Did anyone see the movie Return to Oz as a kid? When the psychiatrist puts that crazy, electrode-wielding machine next to Dorothy's bed to keep her from dreaming of Oz -- and as she's falling asleep it blinks and moves towards her -- that was honestly the most scared I've ever been by a movie.
posted by josh at 7:11 PM on October 31, 2002


Yup, josh. See john_son and my comments over in MeTa. I hadn't thought about that movie in years, but now horrible bits of it keep floating up from my subconcious.
posted by hippugeek at 8:04 PM on October 31, 2002


wolfdaddy, that episode freaked me out as well... when they start eating the worms or whatever, that did it for me.

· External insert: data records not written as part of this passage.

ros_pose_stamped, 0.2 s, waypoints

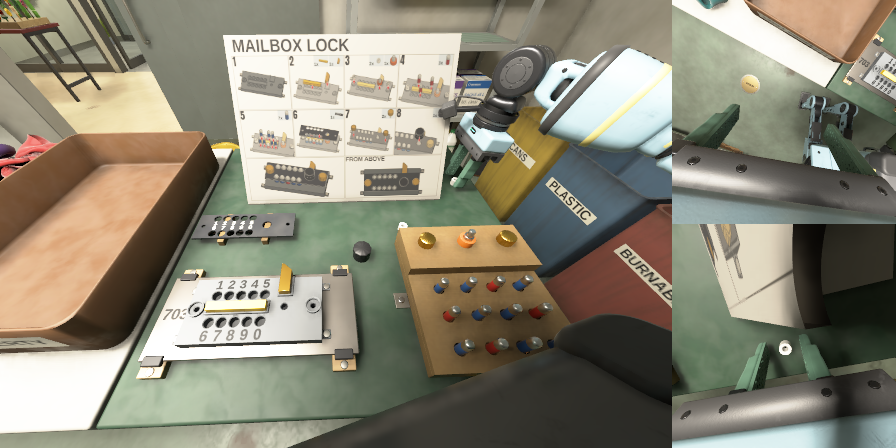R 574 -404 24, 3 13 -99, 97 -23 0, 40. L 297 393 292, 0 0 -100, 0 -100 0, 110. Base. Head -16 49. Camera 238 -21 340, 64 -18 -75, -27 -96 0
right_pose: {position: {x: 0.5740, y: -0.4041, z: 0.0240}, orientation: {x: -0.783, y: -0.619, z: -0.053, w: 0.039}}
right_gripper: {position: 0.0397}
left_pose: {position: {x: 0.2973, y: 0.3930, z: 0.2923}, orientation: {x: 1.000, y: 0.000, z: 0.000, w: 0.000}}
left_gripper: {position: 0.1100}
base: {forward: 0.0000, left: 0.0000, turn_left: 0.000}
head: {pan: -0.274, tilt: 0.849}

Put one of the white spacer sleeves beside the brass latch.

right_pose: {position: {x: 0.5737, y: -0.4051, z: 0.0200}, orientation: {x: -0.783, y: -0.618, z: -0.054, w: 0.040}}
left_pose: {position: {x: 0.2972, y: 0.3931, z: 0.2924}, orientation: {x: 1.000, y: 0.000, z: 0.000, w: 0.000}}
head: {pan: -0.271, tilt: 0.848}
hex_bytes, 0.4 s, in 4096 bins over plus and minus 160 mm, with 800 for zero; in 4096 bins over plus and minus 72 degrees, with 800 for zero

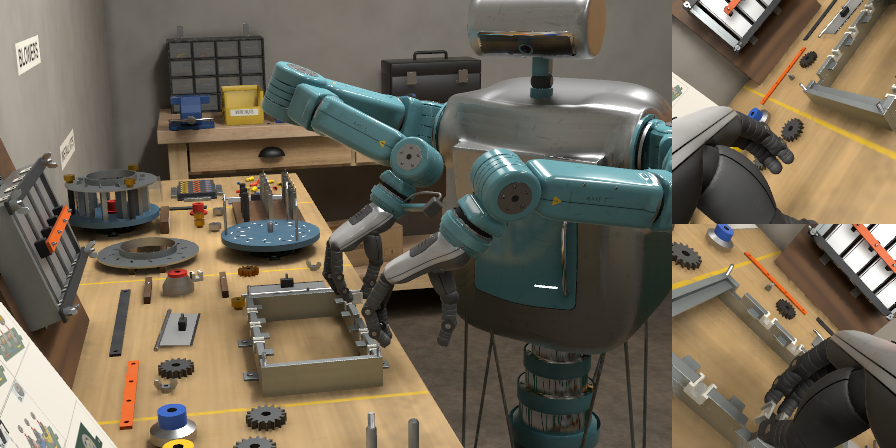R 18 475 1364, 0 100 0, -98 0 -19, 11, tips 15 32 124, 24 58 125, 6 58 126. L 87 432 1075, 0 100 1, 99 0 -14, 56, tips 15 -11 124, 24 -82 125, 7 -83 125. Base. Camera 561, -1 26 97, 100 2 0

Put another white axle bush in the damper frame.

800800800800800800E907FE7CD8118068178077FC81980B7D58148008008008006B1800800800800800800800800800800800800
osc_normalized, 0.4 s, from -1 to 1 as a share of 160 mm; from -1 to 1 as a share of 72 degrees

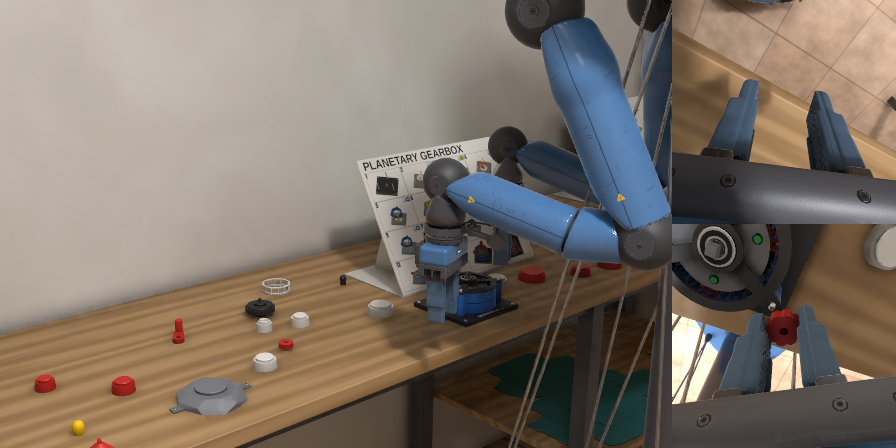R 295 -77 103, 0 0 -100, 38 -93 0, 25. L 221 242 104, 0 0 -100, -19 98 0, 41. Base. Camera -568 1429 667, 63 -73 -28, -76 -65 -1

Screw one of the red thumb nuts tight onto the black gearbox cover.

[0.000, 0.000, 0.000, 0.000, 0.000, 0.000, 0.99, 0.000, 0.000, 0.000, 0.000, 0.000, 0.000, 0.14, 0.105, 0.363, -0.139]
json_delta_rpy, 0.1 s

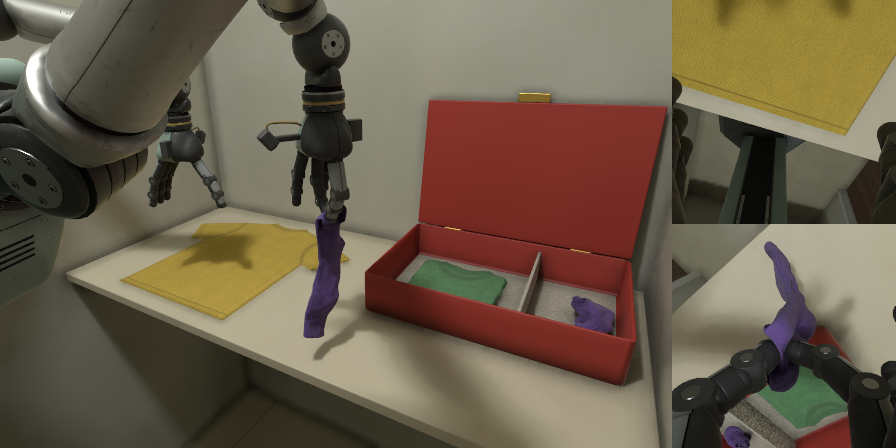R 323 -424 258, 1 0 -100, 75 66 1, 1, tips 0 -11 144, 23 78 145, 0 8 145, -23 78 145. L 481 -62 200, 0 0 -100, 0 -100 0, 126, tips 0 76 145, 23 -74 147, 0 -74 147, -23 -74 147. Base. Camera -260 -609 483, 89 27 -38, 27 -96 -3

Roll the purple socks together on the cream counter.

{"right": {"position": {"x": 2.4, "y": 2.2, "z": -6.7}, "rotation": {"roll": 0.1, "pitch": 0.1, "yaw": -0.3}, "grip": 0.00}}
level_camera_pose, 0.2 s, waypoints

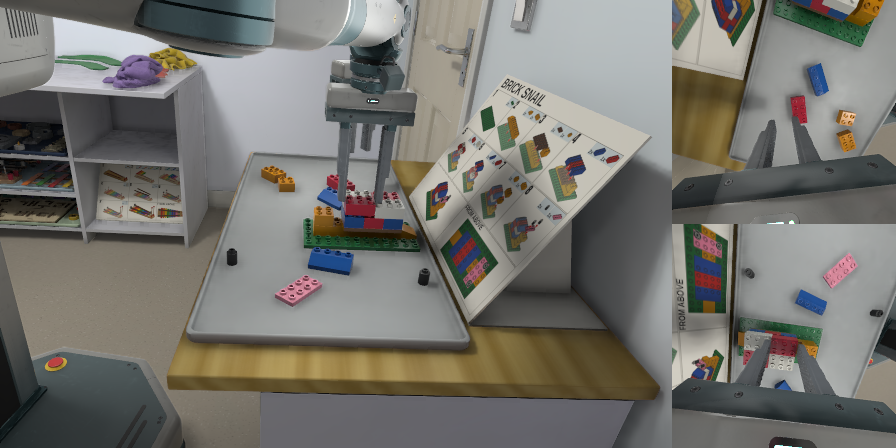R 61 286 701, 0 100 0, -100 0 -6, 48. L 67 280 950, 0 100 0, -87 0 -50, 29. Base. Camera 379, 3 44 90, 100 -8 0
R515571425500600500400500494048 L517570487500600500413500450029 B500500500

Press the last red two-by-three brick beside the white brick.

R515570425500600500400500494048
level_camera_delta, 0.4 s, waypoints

an equally freaked-out episode of Star Trek TNG was when they were trapped with some other ship (U.S.S. Miranda I think?) where the whole crew killed each other for mysterious reasons. They find out that the ship can't move anymore, and no one on the ship can enter an R.E.M. state of sleep, save Troi. except she keeps having nightmares of fllying in some abyss with a voice saying, "voices... in the dark... one moon..."

man that's creepy.
posted by lotsofno at 8:07 PM on October 31, 2002


Well, if you're going to talk freaky Star Trek episodes, I still think about that Next Generation one where they split into millions of universes and the Riker from one universe is on the view screen begging our crew not to send him back: "The Borg are everywhere!"
posted by GaelFC at 8:54 PM on October 31, 2002


The scene in 'The Dark Half' where the bad guy (Steel?) gets eaten by swallows (as in birds...).
posted by CrazyFool at 9:28 PM on October 31, 2002


I had to move the tv out of the bedroom thanks to Signs. Everytime I would look at it, I imagine a foreign reflection.
posted by witchycal at 9:40 PM on October 31, 2002


The Fly is a bit of a streach. The thought is enought to keep the blood pumping. Props to the crew for making a classic.
posted by lightweight at 11:27 PM on October 31, 2002


The scene in Eraserhead where the protagonist and his girlfriend are having dinner with her parents, and they're eating whole Cornish hens, and he sticks his fork in the hen and the legs move and his girlfriend's mother moans orgasmically. Gawd, that freaked me out!
posted by Holden at 7:01 AM on November 1, 2002


Holden: Don't even bring up that movie. I've been scared by films before, but this one nuked my soul. I felt numbness and a sense of despair for about five days after watching it. It was soooo ridiculous at the beginning, just random seeming.... but by the end... arg, I can't even explain. I didn't include it in my list because (a) I usually try putting it out of my mind and (b) even talking about it is going to encourage some people to see it. Make sure you've got a hold of some good antidepressants and friends and a good natural high or two before you watch. And if I were you, I just wouldn't watch the film. It will mess with your head.